I first heard Picayunes mentioned in Frank O'Hara's 1964 poem "The Day Lady Died." It's July 1959 and he's preparing to go to Easthampton for the weekend, back when the Hamptons contained more poets and painters than rich people. He's buying supplies and hostess gifts here and there in midtown Manhattan--recording everything in his seemingly casual diaristic way that's really as meticulously arranged as a collage by Braque, down to the all-caps names that are after a fashion glued in--and then he sees the NEW YORK POST with her face on it. The pleasantly hectic course of the day, ticking away like a taxi meter for 25 lines, is abruptly flicked off and he's thrown into memory. Billie Holiday has died.
He buys the Post from the tobacconist at the Ziegfeld Theater along with a carton of Gauloises and a carton of Picayunes. For years I had no idea what Picayunes were. By the time I was a teenage poet reading that poem again and again, wishing I could write like that and for that matter live like that, the New York of the poem seemed like a vision of glamour from the deep past, even though it was little more than a decade gone. I did smoke Gauloises when I could afford them, but there was no more tobacconist at the Ziegfeld and nobody I knew had ever heard of Picayunes.
Then, years later, I met George Montgomery, who had been O'Hara's roommate at Harvard. I learned many things from him--he was a fount of every kind of lore and custom and means of appreciation. One of them was that the perfect way to end a meal was with a cup of black coffee, a piece or two of crystallized ginger, and a Picayune. He bought his at Village Cigars, at the head of Christopher Street. They were made in New Orleans, where they shared a name with the local newspaper, and they were the only American cigarette still at that time made, like Gauloises and Gitanes, from black caporal tobacco.

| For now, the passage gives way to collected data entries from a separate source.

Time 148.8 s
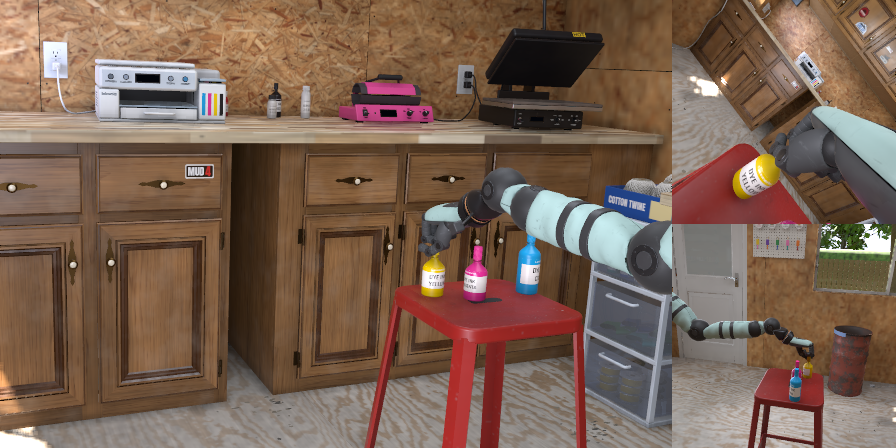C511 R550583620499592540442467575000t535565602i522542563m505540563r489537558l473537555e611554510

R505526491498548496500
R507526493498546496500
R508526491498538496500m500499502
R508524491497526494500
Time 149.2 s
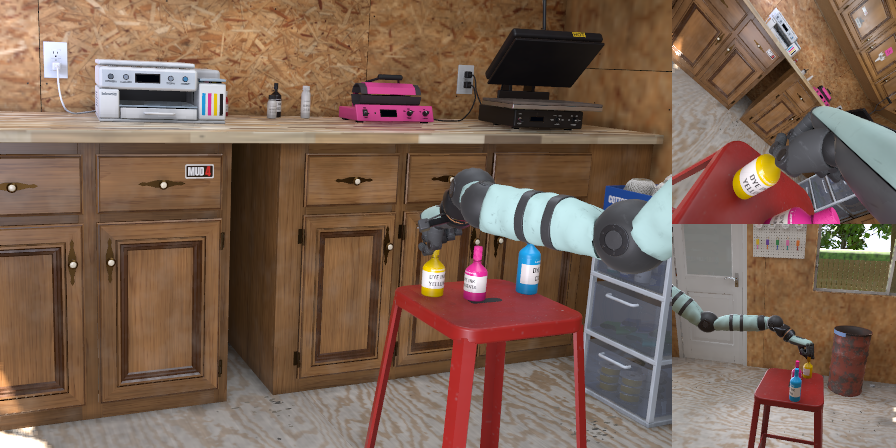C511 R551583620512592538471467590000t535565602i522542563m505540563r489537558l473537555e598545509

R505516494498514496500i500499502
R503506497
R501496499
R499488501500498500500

I didn't visit New Orleans until many years after that, and even though I had by then quit smoking, I went off in search of Picayunes, but they were no longer manufactured. Their absence was conspicuous, because they went along with the city and its Afro-Franco-Hispano-Italo- Caribbean style, with the chicory coffee and the lagniappes and all the rest of it. It made sense that the most culturally distinct city in the lower 48 would boast a distinct local cigarette. Picayunes in their day were another symbol of the elegant separateness that would eventually provide the federal government with its excuse for sacrificing New Orleans. Anyway, nowadays local pride is reserved for team sports.
Thanks to Joshua Clover for reminding me.